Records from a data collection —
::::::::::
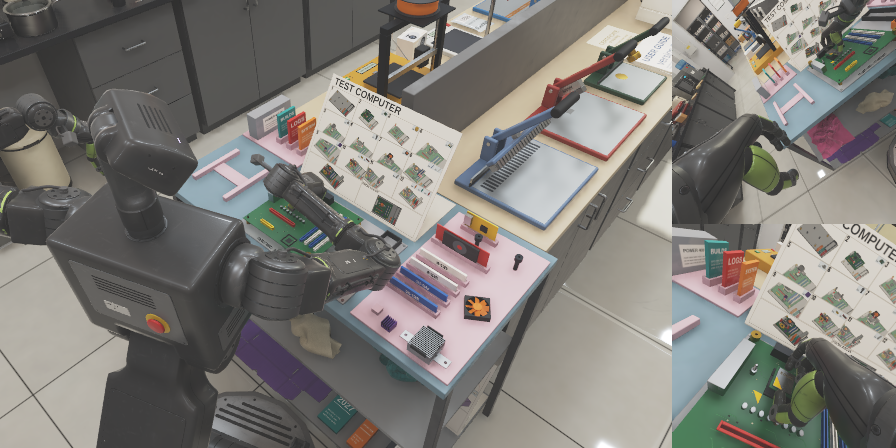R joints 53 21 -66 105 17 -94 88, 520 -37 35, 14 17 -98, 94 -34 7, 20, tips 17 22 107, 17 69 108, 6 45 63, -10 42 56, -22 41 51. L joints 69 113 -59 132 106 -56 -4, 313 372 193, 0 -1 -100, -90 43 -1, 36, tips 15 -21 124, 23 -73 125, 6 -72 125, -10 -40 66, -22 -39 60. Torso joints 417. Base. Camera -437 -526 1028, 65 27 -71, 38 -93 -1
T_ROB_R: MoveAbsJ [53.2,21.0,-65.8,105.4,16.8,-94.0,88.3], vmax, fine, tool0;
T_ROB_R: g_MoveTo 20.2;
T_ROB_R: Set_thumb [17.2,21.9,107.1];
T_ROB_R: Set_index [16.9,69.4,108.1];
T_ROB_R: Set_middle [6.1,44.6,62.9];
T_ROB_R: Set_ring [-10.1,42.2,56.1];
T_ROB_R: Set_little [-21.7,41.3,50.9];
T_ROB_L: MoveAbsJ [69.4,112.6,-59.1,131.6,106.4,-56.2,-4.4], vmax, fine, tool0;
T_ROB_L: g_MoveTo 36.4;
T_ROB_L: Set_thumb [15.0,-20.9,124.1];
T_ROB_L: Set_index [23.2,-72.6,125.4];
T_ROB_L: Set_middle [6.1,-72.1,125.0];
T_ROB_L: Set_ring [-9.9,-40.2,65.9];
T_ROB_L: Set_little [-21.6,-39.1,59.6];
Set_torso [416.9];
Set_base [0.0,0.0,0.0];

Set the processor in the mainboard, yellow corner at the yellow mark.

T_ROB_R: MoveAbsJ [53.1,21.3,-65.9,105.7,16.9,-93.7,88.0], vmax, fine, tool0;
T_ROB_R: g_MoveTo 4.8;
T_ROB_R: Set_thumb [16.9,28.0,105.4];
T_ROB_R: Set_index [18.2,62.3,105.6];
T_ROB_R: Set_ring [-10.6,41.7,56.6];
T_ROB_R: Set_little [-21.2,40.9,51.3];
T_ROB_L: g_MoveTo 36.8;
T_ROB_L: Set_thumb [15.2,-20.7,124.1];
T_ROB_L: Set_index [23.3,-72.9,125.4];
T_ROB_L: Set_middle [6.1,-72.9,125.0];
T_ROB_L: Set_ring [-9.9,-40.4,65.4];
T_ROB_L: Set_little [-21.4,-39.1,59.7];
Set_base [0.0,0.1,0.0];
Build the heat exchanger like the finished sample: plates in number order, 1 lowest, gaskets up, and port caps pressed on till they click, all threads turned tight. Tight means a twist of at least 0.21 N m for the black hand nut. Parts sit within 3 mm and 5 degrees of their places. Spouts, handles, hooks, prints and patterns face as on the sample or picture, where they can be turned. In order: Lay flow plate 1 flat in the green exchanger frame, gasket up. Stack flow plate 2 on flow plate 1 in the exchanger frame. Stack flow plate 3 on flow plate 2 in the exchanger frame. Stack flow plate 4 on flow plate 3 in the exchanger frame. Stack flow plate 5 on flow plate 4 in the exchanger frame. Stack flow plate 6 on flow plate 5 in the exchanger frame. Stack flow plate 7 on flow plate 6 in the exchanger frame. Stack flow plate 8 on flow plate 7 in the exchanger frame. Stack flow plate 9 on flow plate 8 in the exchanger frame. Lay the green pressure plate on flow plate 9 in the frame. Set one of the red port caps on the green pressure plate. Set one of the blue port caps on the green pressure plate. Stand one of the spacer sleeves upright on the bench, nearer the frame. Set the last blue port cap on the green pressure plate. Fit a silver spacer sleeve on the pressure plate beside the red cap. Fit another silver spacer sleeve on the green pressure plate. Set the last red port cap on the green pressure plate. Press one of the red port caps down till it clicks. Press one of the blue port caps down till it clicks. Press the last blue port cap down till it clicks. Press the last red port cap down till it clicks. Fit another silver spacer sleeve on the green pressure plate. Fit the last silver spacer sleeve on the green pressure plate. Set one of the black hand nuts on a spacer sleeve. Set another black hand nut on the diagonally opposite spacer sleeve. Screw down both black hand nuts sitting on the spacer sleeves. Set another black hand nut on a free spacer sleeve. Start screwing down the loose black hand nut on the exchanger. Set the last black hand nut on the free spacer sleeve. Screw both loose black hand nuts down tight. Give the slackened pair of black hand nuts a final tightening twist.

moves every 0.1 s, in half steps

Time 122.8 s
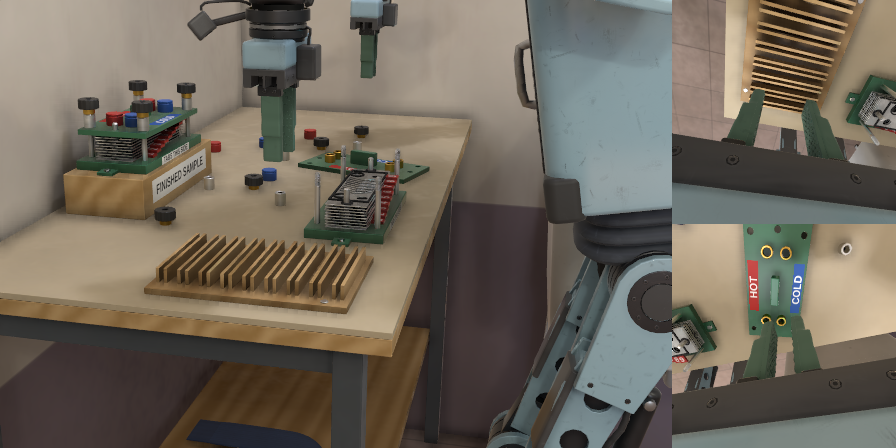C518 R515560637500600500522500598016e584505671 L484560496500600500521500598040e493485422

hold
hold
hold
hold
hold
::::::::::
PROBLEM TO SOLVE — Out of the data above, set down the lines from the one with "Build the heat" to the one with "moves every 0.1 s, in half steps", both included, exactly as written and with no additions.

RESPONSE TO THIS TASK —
Build the heat exchanger like the finished sample: plates in number order, 1 lowest, gaskets up, and port caps pressed on till they click, all threads turned tight. Tight means a twist of at least 0.21 N m for the black hand nut. Parts sit within 3 mm and 5 degrees of their places. Spouts, handles, hooks, prints and patterns face as on the sample or picture, where they can be turned. In order: Lay flow plate 1 flat in the green exchanger frame, gasket up. Stack flow plate 2 on flow plate 1 in the exchanger frame. Stack flow plate 3 on flow plate 2 in the exchanger frame. Stack flow plate 4 on flow plate 3 in the exchanger frame. Stack flow plate 5 on flow plate 4 in the exchanger frame. Stack flow plate 6 on flow plate 5 in the exchanger frame. Stack flow plate 7 on flow plate 6 in the exchanger frame. Stack flow plate 8 on flow plate 7 in the exchanger frame. Stack flow plate 9 on flow plate 8 in the exchanger frame. Lay the green pressure plate on flow plate 9 in the frame. Set one of the red port caps on the green pressure plate. Set one of the blue port caps on the green pressure plate. Stand one of the spacer sleeves upright on the bench, nearer the frame. Set the last blue port cap on the green pressure plate. Fit a silver spacer sleeve on the pressure plate beside the red cap. Fit another silver spacer sleeve on the green pressure plate. Set the last red port cap on the green pressure plate. Press one of the red port caps down till it clicks. Press one of the blue port caps down till it clicks. Press the last blue port cap down till it clicks. Press the last red port cap down till it clicks. Fit another silver spacer sleeve on the green pressure plate. Fit the last silver spacer sleeve on the green pressure plate. Set one of the black hand nuts on a spacer sleeve. Set another black hand nut on the diagonally opposite spacer sleeve. Screw down both black hand nuts sitting on the spacer sleeves. Set another black hand nut on a free spacer sleeve. Start screwing down the loose black hand nut on the exchanger. Set the last black hand nut on the free spacer sleeve. Screw both loose black hand nuts down tight. Give the slackened pair of black hand nuts a final tightening twist.

moves every 0.1 s, in half steps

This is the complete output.